Feasibility Study of Mixed Reality Exergame on Performance and Cortical Outcomes in Healthy Older Adults and People with Mild Cognitive Impairment

The executive dysfunctions are a problem in individuals with MCI which predict conversion to dementia and is positively related to physical activity level. Previous studies found that exercise can prevent executive and physical dysfunctions for people with MCI. However, the motivation is a critical factor in supporting a sustainable exercise. Exergame is combination of exercise and video game. Enjoyment during playing an exergame can support the exercise motivation. Therefore, we will explore the feasibility of using MR exergame in people with MCI.

Study Overview

Status

Enrolling by invitation

Conditions

Intervention / Treatment

Study Type

Interventional

Enrollment (Estimated)

50

Phase

  • Not Applicable

Contacts and Locations

This section provides the contact details for those conducting the study, and information on where this study is being conducted.

Study Locations

  • Thailand
    • Nakhon Pathom
      • Salaya, Nakhon Pathom, Thailand, 73170
        • Faculty of Physical Therapy, Mahidol University

Participation Criteria

Researchers look for people who fit a certain description, called eligibility criteria. Some examples of these criteria are a person's general health condition or prior treatments.

Eligibility Criteria

Ages Eligible for Study

  • Adult
  • Older Adult

Accepts Healthy Volunteers

Yes

Description

Inclusion Criteria

  • Healthy group: 1) MoCA score > 24; 2) Independent walking without using gait aids; 3) No diagnosis of the dementia by clinician.
  • MCI group: 1) MoCA score between 16 to 24; 2) Independent walking without using gait aids.

Exclusion Criteria:

  • Uncontrolled high blood pressure (more than 140/90 mmHg)
  • Hemodialysis
  • Have clinical diagnosis of the disease or symptoms that could influence the performance assessments such as arthritis or severe hand pain which reports by participants and the testing by physiotherapist before testing.
  • History of neurological disorder, such as stroke or other neurodegenerative disorder
  • Taking medicine which affected to functional movement.
  • Unable to follow study protocol.
  • Uncorrected visual or hearing impairment.
  • Positive screening for contraindication of TMS which will be confirmed by TMS screening questionnaire such as uncontrolled seizures.

Study Plan

This section provides details of the study plan, including how the study is designed and what the study is measuring.

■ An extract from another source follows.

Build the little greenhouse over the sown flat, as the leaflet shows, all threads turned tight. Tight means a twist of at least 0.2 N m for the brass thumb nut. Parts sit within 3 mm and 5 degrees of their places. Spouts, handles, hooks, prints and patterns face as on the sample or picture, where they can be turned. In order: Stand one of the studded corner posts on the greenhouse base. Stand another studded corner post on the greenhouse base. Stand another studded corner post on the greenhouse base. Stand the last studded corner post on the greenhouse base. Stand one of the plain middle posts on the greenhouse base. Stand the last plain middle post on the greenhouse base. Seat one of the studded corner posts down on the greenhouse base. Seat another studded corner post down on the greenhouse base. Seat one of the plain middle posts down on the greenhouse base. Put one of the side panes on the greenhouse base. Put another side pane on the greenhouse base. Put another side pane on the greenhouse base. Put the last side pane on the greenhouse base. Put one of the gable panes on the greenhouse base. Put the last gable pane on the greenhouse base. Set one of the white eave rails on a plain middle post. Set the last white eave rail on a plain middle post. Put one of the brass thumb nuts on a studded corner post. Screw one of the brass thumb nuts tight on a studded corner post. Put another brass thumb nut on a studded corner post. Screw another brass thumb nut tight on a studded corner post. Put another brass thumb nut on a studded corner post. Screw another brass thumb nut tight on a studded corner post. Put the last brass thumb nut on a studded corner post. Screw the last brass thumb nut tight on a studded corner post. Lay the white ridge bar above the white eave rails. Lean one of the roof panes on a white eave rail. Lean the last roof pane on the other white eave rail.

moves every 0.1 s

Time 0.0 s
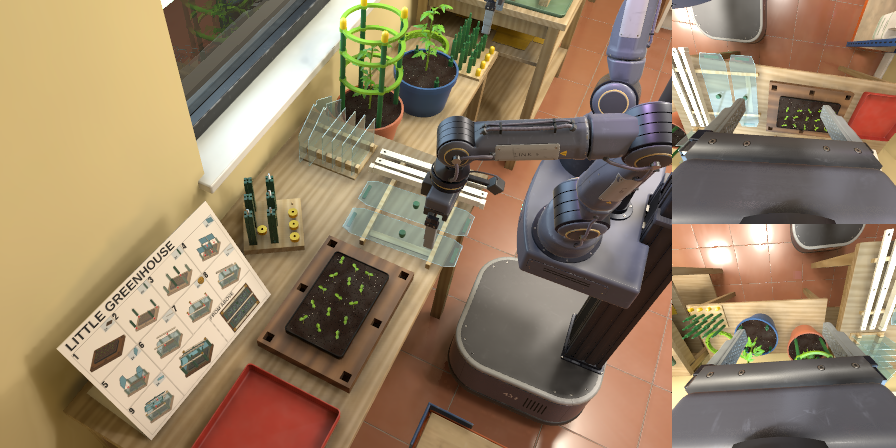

How is the study designed?

Design Details

  • Primary Purpose: Treatment
  • Allocation: Randomized
  • Interventional Model: Crossover Assignment
  • Masking: Single

Arms and Interventions

Participant Group / Arm
Intervention / Treatment
Experimental: Mild cognitive impairment
Other: Mixed reality exergame
The participants will play the Balloon Popping game using Hololens2 (Mixed reality glasses) for one hour. The objective of this game will be to pop all the virtual balloons, focusing on training different executive functions such as inhibitory control and cognitive flexibility. When a participant raises a finger in the air, a virtual needle will appear. After that, the participant will move their finger towards a balloon. Successful contact with a balloon will be indicated by the sound of a pop and the visual effect of confetti.
Other: Education
The participants will seat on a chair and watch video clip about MCI and dementia for one hour.
Other: Healthy older adults
Other: Mixed reality exergame
The participants will play the Balloon Popping game using Hololens2 (Mixed reality glasses) for one hour. The objective of this game will be to pop all the virtual balloons, focusing on training different executive functions such as inhibitory control and cognitive flexibility. When a participant raises a finger in the air, a virtual needle will appear. After that, the participant will move their finger towards a balloon. Successful contact with a balloon will be indicated by the sound of a pop and the visual effect of confetti.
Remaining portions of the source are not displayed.